Koblenz/Fluterschen – Seit gut einer Woche läuft der Prozess um das Missbrauchsdrama in Fluterschen (Westerwald) – jetzt gerät das Jugendamt des Kreises Altenkirchen immer stärker unter Druck: Im Prozess am Landgericht Koblenz schimpfte Richter Frank Schmitz: „In den Akten des Jugendamtes herrscht gelinde gesagt ein heilloses Chaos!“

Inzwischen hat die Staatsanwaltschaft ein Ermittlungsverfahren gegen alle Jugendamtsmitarbeiter eingeleitet. Grund: Die Wiener Organisation „Resistance for Peace“ und mindestens eine Privatperson haben Anzeige erstattet wegen unterlassener Hilfeleistung.

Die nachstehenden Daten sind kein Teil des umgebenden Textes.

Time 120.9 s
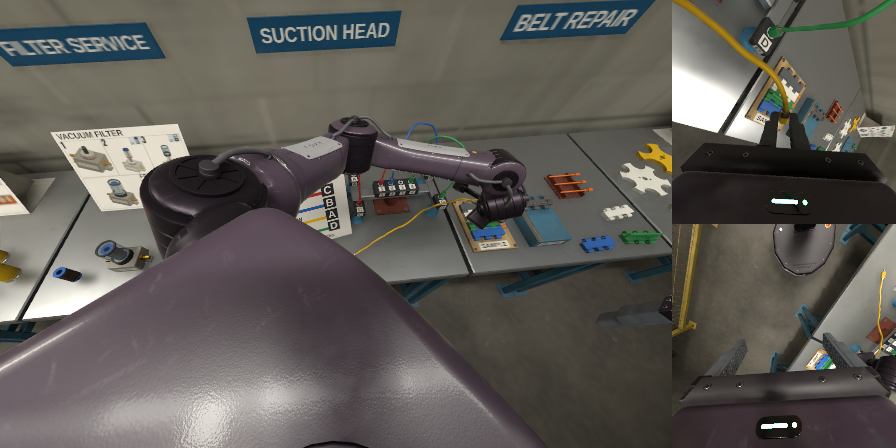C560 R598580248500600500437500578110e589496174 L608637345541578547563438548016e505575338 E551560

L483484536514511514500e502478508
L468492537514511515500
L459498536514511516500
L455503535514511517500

Doch derzeit ist es unwahrscheinlich, dass sich Jugendamtsmitarbeiter strafbar gemacht haben, so die Staatsanwaltschaft.

Am vierten Prozesstag sagten Jugendamtsmitarbeiter aus – darunter Hermann-Josef Greb, der das Amt seit 2009 leitet. Staatsanwalt, Richter und Anwälte übten deutliche Kritik am Führungsstil der Jugendamtsakten. Die 150 Aktenseiten sind oft ungeordnet und haben mehrere verschiedene Seitenzahlen. Manchmal ist unklar, wer ein Gespräch führte, wann er es führte und mit wem. Die Akten umfassen die Jahre 1998 bis 2010. Aber 2000 und 2001 sowie von 2004 bis 2007 gibt es keinen einzigen Eintrag.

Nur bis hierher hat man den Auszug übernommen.